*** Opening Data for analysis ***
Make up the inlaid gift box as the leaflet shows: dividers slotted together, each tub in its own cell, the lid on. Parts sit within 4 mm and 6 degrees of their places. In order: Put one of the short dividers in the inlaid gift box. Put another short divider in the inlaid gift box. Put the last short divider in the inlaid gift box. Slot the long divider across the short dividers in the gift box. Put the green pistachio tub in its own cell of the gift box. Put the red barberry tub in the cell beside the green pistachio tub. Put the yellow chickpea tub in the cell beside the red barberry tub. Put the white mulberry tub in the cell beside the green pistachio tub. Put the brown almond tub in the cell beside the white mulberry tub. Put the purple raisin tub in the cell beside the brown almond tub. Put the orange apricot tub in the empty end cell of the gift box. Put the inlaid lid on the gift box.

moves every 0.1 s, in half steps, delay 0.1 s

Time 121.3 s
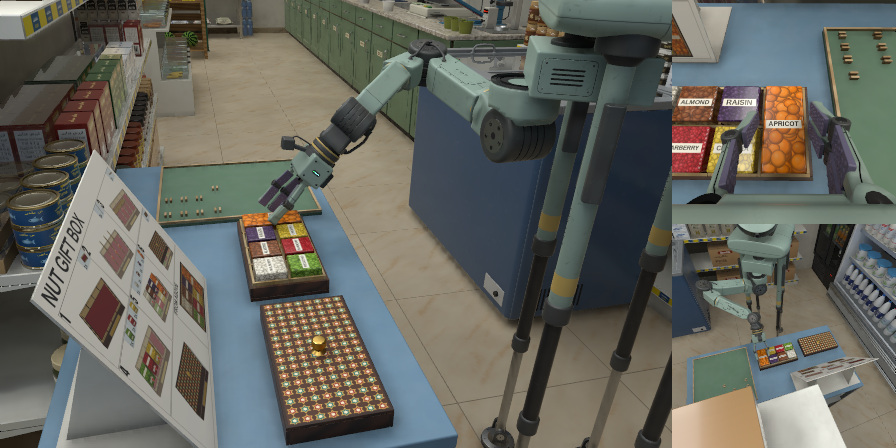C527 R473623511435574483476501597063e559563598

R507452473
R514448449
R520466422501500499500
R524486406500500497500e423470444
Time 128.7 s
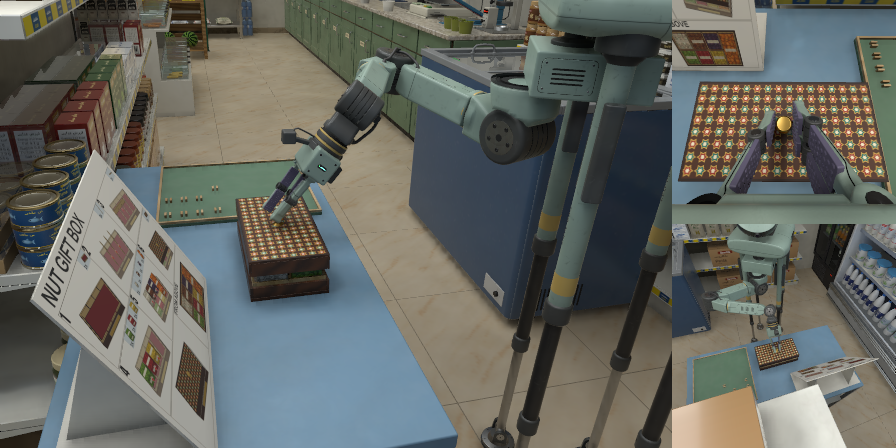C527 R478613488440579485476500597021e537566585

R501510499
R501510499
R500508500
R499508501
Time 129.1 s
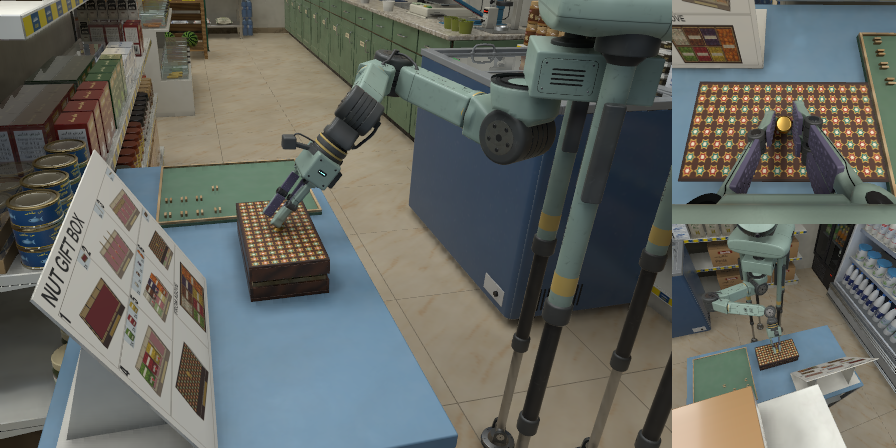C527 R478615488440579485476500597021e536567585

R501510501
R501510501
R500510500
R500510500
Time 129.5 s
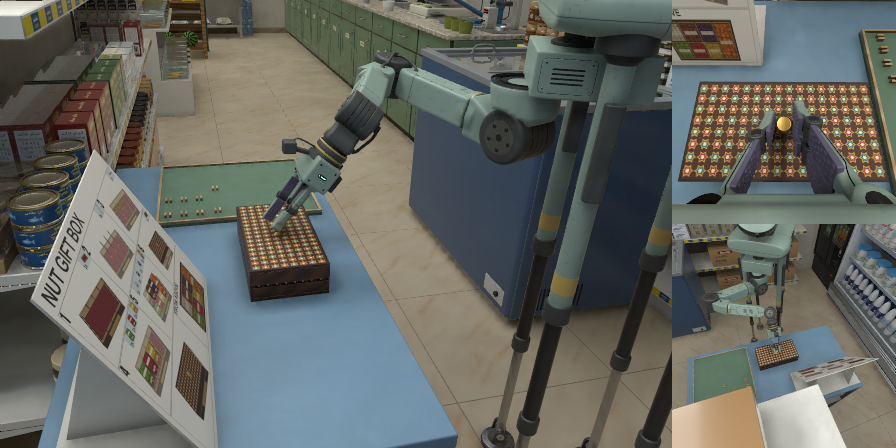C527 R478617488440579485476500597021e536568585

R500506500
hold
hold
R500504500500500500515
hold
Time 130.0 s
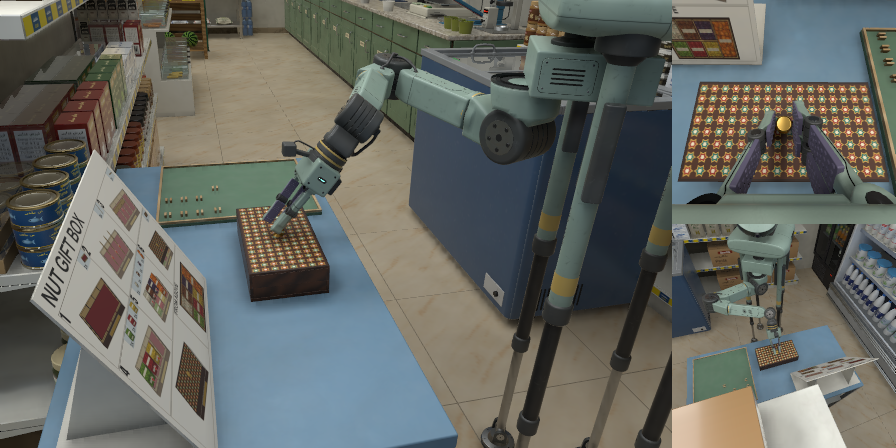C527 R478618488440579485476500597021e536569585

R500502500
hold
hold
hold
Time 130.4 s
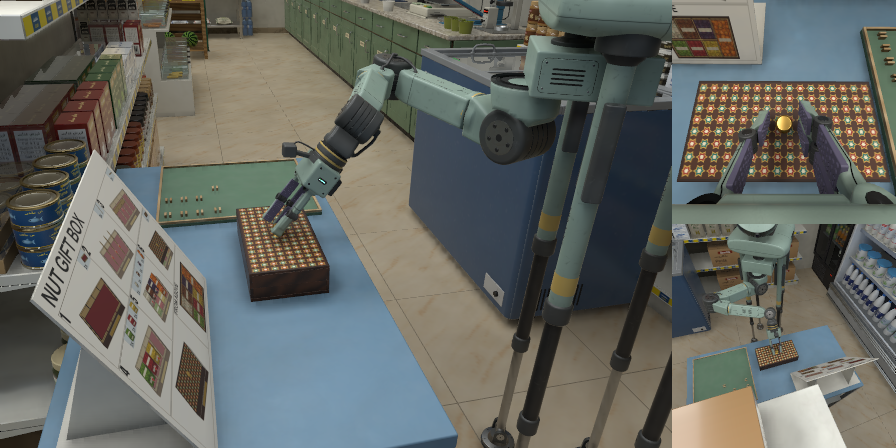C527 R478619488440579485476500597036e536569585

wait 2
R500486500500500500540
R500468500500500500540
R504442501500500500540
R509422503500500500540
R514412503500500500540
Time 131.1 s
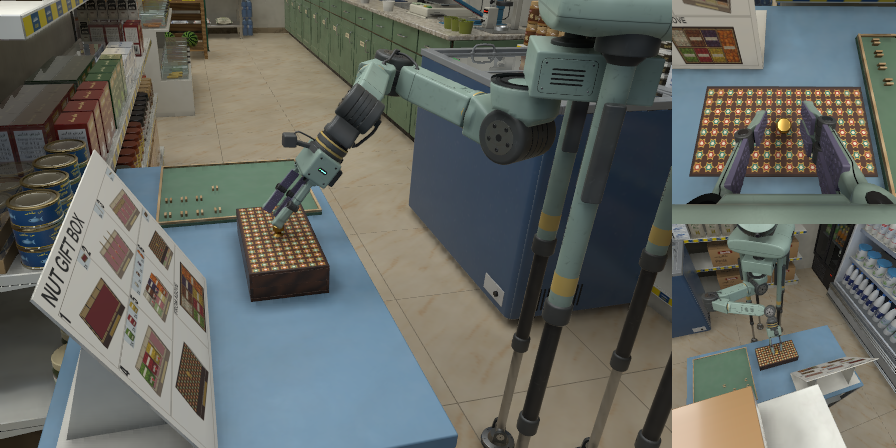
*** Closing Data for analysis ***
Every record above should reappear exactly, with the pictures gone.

Make up the inlaid gift box as the leaflet shows: dividers slotted together, each tub in its own cell, the lid on. Parts sit within 4 mm and 6 degrees of their places. In order: Put one of the short dividers in the inlaid gift box. Put another short divider in the inlaid gift box. Put the last short divider in the inlaid gift box. Slot the long divider across the short dividers in the gift box. Put the green pistachio tub in its own cell of the gift box. Put the red barberry tub in the cell beside the green pistachio tub. Put the yellow chickpea tub in the cell beside the red barberry tub. Put the white mulberry tub in the cell beside the green pistachio tub. Put the brown almond tub in the cell beside the white mulberry tub. Put the purple raisin tub in the cell beside the brown almond tub. Put the orange apricot tub in the empty end cell of the gift box. Put the inlaid lid on the gift box.

moves every 0.1 s, in half steps, delay 0.1 s

Time 121.3 s
C527 R473623511435574483476501597063e559563598

R507452473
R514448449
R520466422501500499500
R524486406500500497500e423470444
Time 128.7 s
C527 R478613488440579485476500597021e537566585

R501510499
R501510499
R500508500
R499508501
Time 129.1 s
C527 R478615488440579485476500597021e536567585

R501510501
R501510501
R500510500
R500510500
Time 129.5 s
C527 R478617488440579485476500597021e536568585

R500506500
hold
hold
R500504500500500500515
hold
Time 130.0 s
C527 R478618488440579485476500597021e536569585

R500502500
hold
hold
hold
Time 130.4 s
C527 R478619488440579485476500597036e536569585

wait 2
R500486500500500500540
R500468500500500500540
R504442501500500500540
R509422503500500500540
R514412503500500500540
Time 131.1 s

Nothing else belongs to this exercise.